Powerful earthquakes hit Japan and Ecuador

Rescue crews in both countries are hunting for survivors as experts wonder if the quakes might be connected
ECUADOR, Portoviejo: Houses affected by the earthquake of 7.8 degrees on the richter scale, in Manta, Sunday 17 April 2016 (Photo by Jean Faget / ACGPHOTO/NurPhoto).


Starting this past Thursday and then again on Saturday, Japan's Kyushu region (found in the southern part of the country) was hit by twin earthquakes. The quakes measured 6.2 and 7.0 on the Richter scale (a way of measuring the overall strength of an earthquake, the higher the number, the more powerful the quake).

Then later on Saturday evening, an even more powerful 7.8 earthquake hit the South American country of Ecuador. This is the worst earthquake to hit there in decades — even though 7.8 doesn't sound much higher than 7.0, the Ecuadorian quake was actually 16 times more powerful than the second Japanese one.

Combined, these quakes left behind a devastating trail of damage, fires, and broken bridges and buildings. Rescue crews, as well as thousands of police and armed forces,  have been working endlessly to search for survivors trapped in collapsed buildings. In Japan, close to 50 people have died in the two earthquakes, with nearly 1,000 people injured. In Ecuador, 272 people have died so far, while over 2,500 people are injured.

The Ring of Fire


The ring of fire

Japan and Ecuador are in different hemispheres, over 15,000 kilometres (9,000 miles) apart and separated by the entire Pacific Ocean. But because the quakes happened so close together (Japan's second quake was on Saturday morning their time, Ecuador's later that evening), people can't help but wonder if they are connected. One thing that the two countries have in common is that they are both a part of the Ring of Fire.

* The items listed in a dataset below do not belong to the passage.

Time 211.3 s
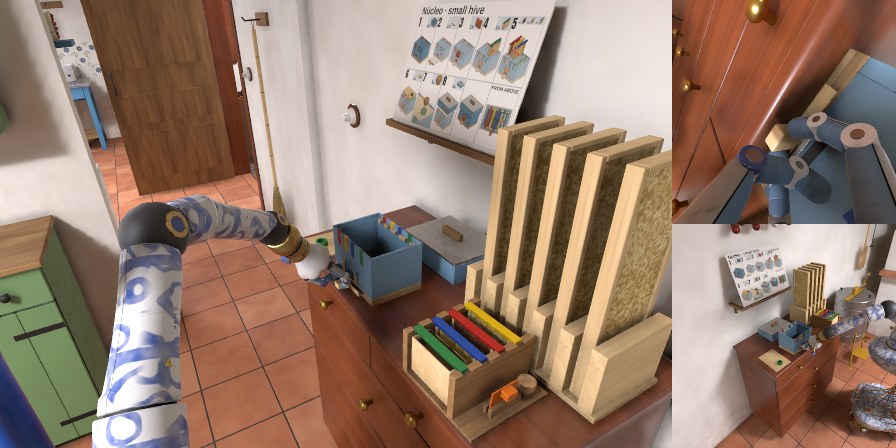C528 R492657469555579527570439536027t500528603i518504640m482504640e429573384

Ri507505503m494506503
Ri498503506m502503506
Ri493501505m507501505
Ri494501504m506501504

This "ring" is an area of high volcanic and earthquake activity. It runs along the coasts of the Pacific Ocean, from New Zealand to Papua New Guinea, up through Philippines and Japan, then across to western Canada and the United States, over most of Mexico and Central America, and finally down western South America, ending at Chile. 90% of the world's earthquakes happen here, so what happened in Japan and Ecuador could just be a terrible coincidence. Researchers will need more time to determine whether or not they might be related.

Regardless, the devastation is a scary reminder of how challenging it can be to prepare for emergencies like this.